Certain accounts ask you to name a beneficiary, such as life insurance policies, pension plans, and retirement accounts. Upon your death, proceeds from these accounts will typically go directly to the beneficiaries and bypass probate, the slow and expensive legal process of distributing your assets after you pass, which helps your beneficiaries avoid some red tape.
What to Consider When Choosing a Beneficiary
Choosing a beneficiary is a very personal decision, and different for everyone. In some cases, people want to use a death benefit to protect their loved ones, and others might see it more as a financial transaction. Here are some tips to keep in mind when you are selecting your beneficiary.
Insurable Interest. The person or entity named as a beneficiary has to have an insurable interest in the insured person. While the insured generally has the right to name any beneficiary, there must still be a legitimate financial interest between the parties. In most cases, beneficiaries rely on the insured for financial support, such as the spouse or dependent children, so there is an apparent financial interest and purpose of insurance between the parties.
Age. Most insurance companies, pension plans, and retirement accounts will not pay benefits to someone under age 18. A better option is to create a trust for the minor and name a trustee to manage the account until the child reaches the age you specify in the trust.
Ability to manage money. If your beneficiary is not able to manage money, name a trustee to invest and disburse funds on his or her behalf.
Contingency. Name a secondary beneficiary so that if your first beneficiary dies before you, the account proceeds pass directly to the secondary beneficiary without probate.
Options. Your beneficiary can be a spouse, child, or other individual(s); a trust; a charity or organization. If you don›t specify a beneficiary, your assets will go into your estate and be distributed according to your will.
Consistency. If you have a will, it typically does not override the beneficiary designations on your life insurance policy or retirement account. For example, if you name your daughter beneficiary of your IRA, but your son is named as beneficiary of your IRA in your will, your daughter’s beneficiary designation will take precedence and she will receive the asset. Be sure you are consistent when selecting beneficiaries in both your financial plans and estate plan. Consult an attorney to provide legal guidance for these types of issues.
Don’t ‘set it and forget it’
Regardless of what you’ve specified in your will, assets that have beneficiary designations will pass based on those designations, and not how they’re set out in your will.
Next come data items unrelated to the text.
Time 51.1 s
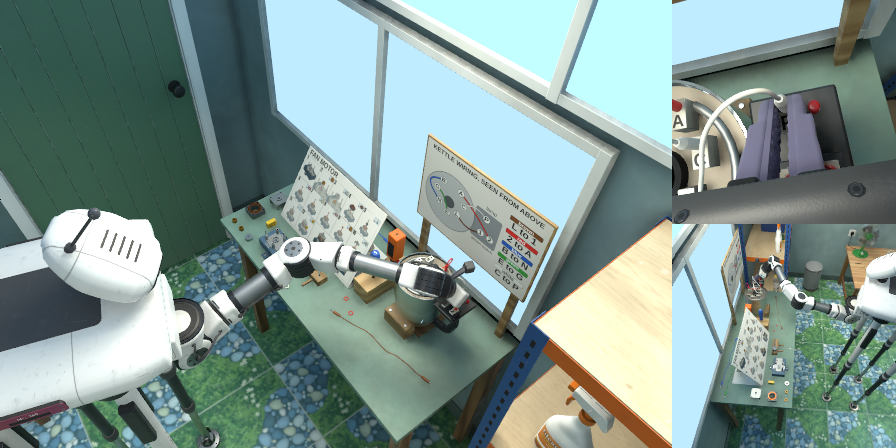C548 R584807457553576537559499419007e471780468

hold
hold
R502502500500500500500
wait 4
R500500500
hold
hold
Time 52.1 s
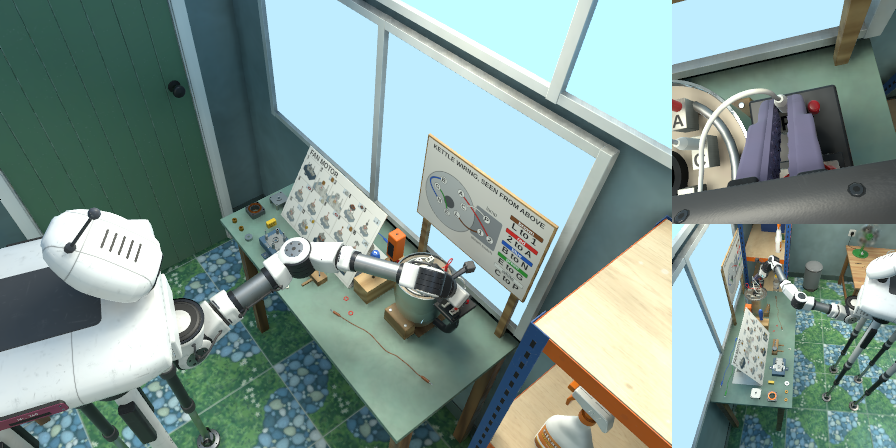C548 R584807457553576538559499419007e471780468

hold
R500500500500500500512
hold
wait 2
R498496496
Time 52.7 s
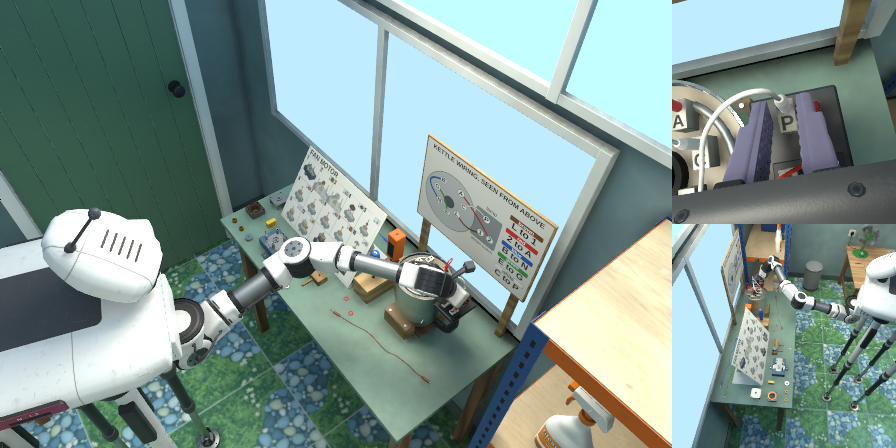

It’s rarely recommended to name your estate as a beneficiary, since doing so means those assets may be subject to probate.
Because so many things change throughout life, review your beneficiary designations every few years—and always after a life event such as a marriage, the birth of a child, adoption, divorce, remarriage, or death—to make sure they’re current. Otherwise, you may risk leaving the proceeds to an ex-spouse or someone who has died before you.